У цзы’дарийцев мужчины лечили мужчин, а женщины женщин. И только Имари знала, что бывало по-другому. Помнила доктора со смешным именем Публий, и как он хорошо разбирался в интимных премудростях.
В лагере она прожила месяц. Потом достроили больницу в новой столице, и жена вождя переехала на третий этаж под присмотр все того же лейтенанта. Наола разрешил. Прислал поздравления и подарок ребенку прямо из Дарии. Архитектора с бригадой рабочих. Генерал подарил еще нерожденному мальчику целый дворец.
— Пусть будет, как в сказке, — шептала Имари и водила пальцем по чертежам. — Вот здесь бы что-нибудь нарисовать.
— Барельеф можно сделать, — согласился архитектор, — с орнаментом. Или с цветами…
— Зверушками! — захлопала в ладоши счастливая эриданка. — Как в иллюстрациях из детских книжек. Можно? Скажите, что можно, пожалуйста.
— Конечно, — улыбнулся архитектор. — У меня есть в бригаде скульптор. Он нарисует эскизы, и, если вам понравится, сделаем.

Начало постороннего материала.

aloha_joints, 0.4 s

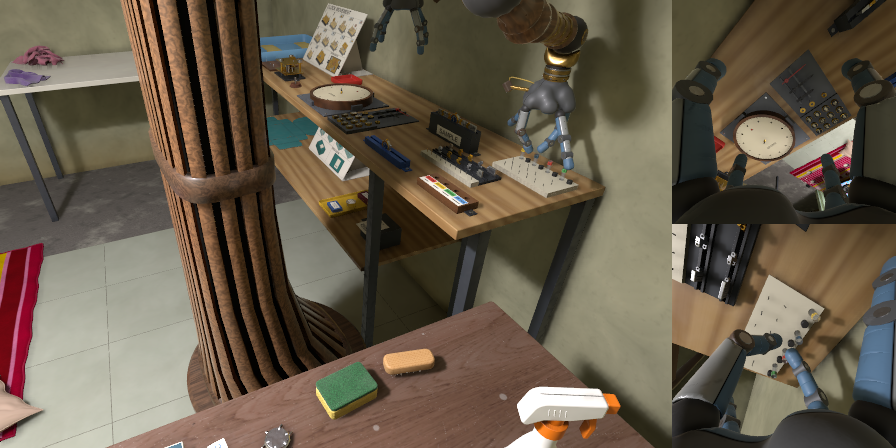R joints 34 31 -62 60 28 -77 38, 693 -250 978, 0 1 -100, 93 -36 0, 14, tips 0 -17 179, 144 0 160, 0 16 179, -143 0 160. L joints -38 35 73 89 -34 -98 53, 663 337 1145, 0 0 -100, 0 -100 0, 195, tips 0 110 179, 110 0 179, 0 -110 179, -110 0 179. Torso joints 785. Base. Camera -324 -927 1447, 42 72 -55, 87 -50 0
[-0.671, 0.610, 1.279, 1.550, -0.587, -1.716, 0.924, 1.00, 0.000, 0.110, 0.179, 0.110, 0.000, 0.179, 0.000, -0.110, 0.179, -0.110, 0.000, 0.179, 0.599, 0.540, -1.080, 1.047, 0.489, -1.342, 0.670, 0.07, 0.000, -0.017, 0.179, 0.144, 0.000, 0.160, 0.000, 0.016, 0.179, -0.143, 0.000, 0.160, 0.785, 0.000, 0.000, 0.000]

Имари понравилось. Она держала на руках новорожденного сына и смотрела из окна больницы, как строится дворец короля Северных земель. Рабочие плели кружево из кирпича. Колонны, арки, крытые переходы и длинные терассы. Дом мечты появился сначала на бумаге, а теперь обрастал камнем.
— Мы будем там жить, — прошептала эриданская принцесса сыну и поцеловала его в лоб.
Наследника назвали Видар. Строгий доктор не пускал его отца даже на порог родильного отделения. Не карантин, но меры предосторожности. Чтобы поберечь здоровье всех детей, а не только маленького наследника. Имари скучала по мужу. Махала ему в окно и, как могла, пыталась показать сына через стекло.
— Я люблю вас! — кричал Рагнар. — Я очень сильно вас люблю!
Кто бы мог подумать, что сказка маленькой принцессы будет именно такой. Её принц носил светлую бороду, одевался, как шахтер, и перевернул ради неё половину мира. Счастье не бывает белым или черным. Оно для всех одинаковое. Его можно поцеловать в макушку и покачать на руках.
— Я тоже тебя люблю, — прошептала Имари в закрытое окно. Знала, что муж ее поймет. — Больше всего на свете.